Thermodynamic property data for solid argon have been analysed to construct a new fundamental equation of state (EOS) based on the Helmholtz energy. This approach is based on methodologies previously applied to solid CO₂ and benzene (Trusler in J Phys Chem Ref Data 40:043105, 2011; Xiao et al. in J Phys Chem Ref Data 50:043104, 2021). The EOS is capable of predicting thermodynamic properties of solid argon up to 760 K and 6300 MPa, using temperature and cell volume as independent variables. The model incorporates the quasi-harmonic approximation with a Debye oscillator framework for vibrons, along with an anharmonic term to address deviations near the triple point. In addition to literature data, the model was regressed to new measurements of argon’s solid cell volume conducted from (8 to 50) K using a high-intensity neutron diffractometer, the results of which are reported here.
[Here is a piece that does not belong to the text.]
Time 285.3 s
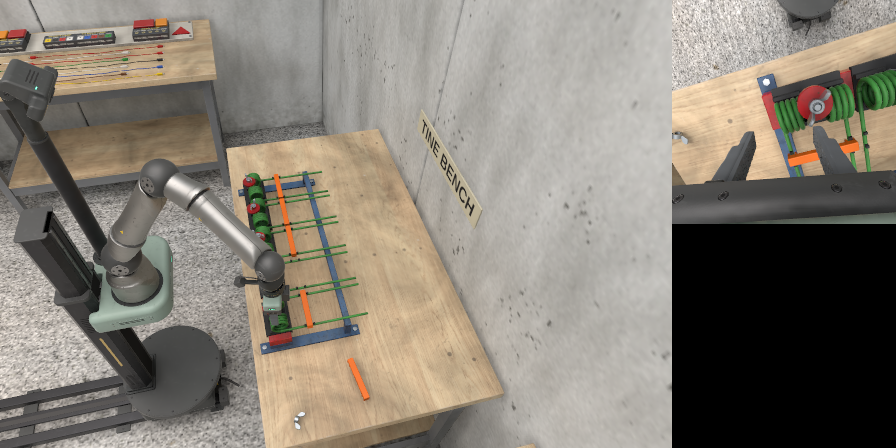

This new EOS achieves a high degree of accuracy in representing experimental data, with uncertainties (k = 1) estimated of 0.1 %, 0.5 %, and 0.5 % for the cell volume along the sublimation curve, along the melting curve, and in the compressed solid phase, respectively; 2 % to 10 % for the heat capacity along the sublimation curve in different temperature regions; 1 % to 10 % for the thermal expansivity on the sublimation curve; 2 % for the isothermal bulk modulus, 1 % for the isentropic bulk modulus, 0.2 % for the enthalpy of sublimation, 0.5 % to 2 % for the enthalpy of melting, 1 % for the sublimation pressure (T > 50 K), and 2 % to 5 % for melting pressure. The EOS maintains physically realistic behaviour across the range of conditions from absolute zero to high-pressure.